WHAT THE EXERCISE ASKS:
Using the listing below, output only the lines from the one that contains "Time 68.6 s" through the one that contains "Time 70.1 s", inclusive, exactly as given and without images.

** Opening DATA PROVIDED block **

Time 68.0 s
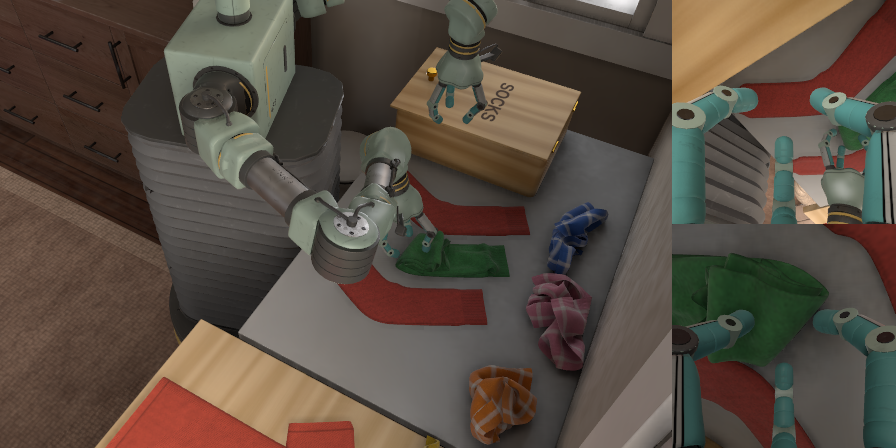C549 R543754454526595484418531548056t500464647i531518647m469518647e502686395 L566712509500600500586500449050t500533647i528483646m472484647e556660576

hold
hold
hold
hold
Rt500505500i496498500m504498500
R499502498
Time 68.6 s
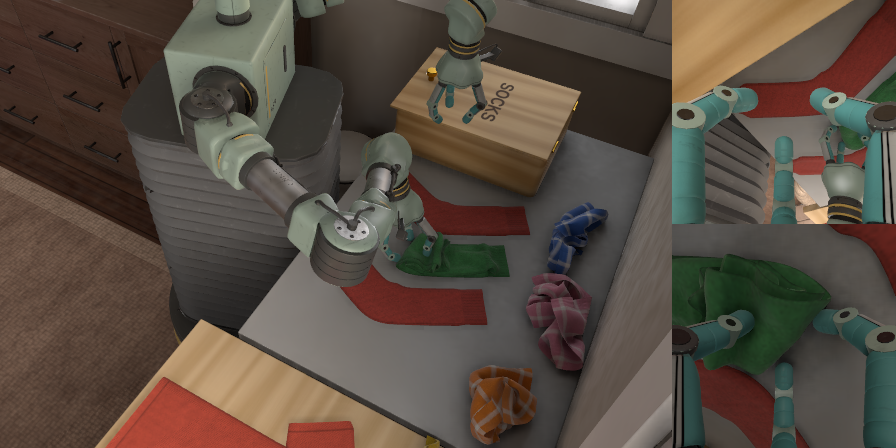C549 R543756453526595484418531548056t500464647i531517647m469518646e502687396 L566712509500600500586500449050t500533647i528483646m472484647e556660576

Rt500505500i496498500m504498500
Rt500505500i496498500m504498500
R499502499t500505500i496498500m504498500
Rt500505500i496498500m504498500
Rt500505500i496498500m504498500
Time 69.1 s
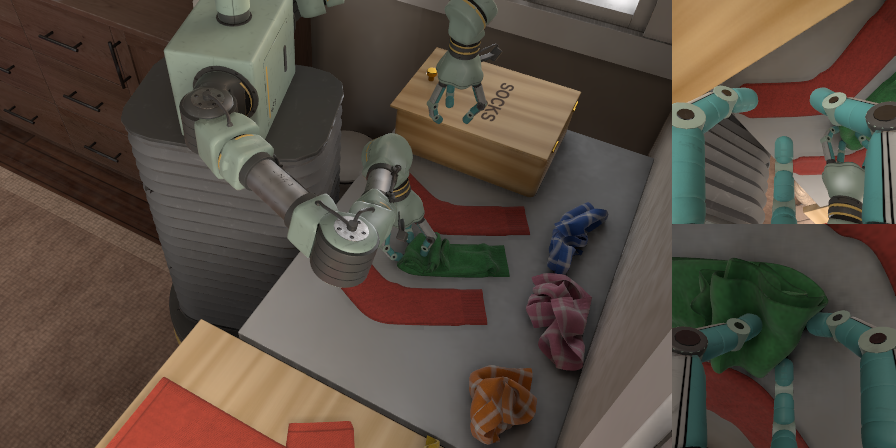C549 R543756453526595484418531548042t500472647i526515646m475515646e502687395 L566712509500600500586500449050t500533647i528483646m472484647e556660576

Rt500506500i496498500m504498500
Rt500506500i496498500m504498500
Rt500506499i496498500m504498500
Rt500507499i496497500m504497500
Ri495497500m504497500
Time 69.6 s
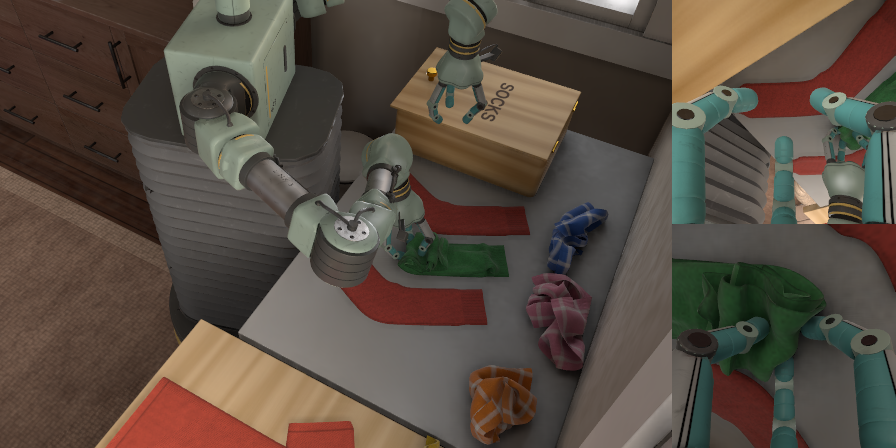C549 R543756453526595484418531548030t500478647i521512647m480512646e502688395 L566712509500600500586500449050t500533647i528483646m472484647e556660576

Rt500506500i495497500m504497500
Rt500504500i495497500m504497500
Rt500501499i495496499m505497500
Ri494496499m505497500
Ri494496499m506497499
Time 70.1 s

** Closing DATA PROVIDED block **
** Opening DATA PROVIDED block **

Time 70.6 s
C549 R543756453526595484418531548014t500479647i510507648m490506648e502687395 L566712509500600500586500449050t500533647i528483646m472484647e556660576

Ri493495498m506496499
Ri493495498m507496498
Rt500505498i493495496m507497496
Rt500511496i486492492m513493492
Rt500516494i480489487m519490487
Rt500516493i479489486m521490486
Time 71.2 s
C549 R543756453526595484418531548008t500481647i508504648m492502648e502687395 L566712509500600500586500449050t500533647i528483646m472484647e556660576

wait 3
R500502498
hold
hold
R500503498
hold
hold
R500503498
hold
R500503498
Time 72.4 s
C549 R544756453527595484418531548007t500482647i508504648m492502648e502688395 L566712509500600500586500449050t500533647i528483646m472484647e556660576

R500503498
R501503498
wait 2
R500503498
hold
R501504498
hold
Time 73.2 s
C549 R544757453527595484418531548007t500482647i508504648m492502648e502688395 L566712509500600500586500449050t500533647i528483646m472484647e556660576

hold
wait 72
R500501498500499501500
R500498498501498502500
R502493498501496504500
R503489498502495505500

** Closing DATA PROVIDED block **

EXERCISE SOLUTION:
Time 68.6 s
C549 R543756453526595484418531548056t500464647i531517647m469518646e502687396 L566712509500600500586500449050t500533647i528483646m472484647e556660576

Rt500505500i496498500m504498500
Rt500505500i496498500m504498500
R499502499t500505500i496498500m504498500
Rt500505500i496498500m504498500
Rt500505500i496498500m504498500
Time 69.1 s
C549 R543756453526595484418531548042t500472647i526515646m475515646e502687395 L566712509500600500586500449050t500533647i528483646m472484647e556660576

Rt500506500i496498500m504498500
Rt500506500i496498500m504498500
Rt500506499i496498500m504498500
Rt500507499i496497500m504497500
Ri495497500m504497500
Time 69.6 s
C549 R543756453526595484418531548030t500478647i521512647m480512646e502688395 L566712509500600500586500449050t500533647i528483646m472484647e556660576

Rt500506500i495497500m504497500
Rt500504500i495497500m504497500
Rt500501499i495496499m505497500
Ri494496499m505497500
Ri494496499m506497499
Time 70.1 s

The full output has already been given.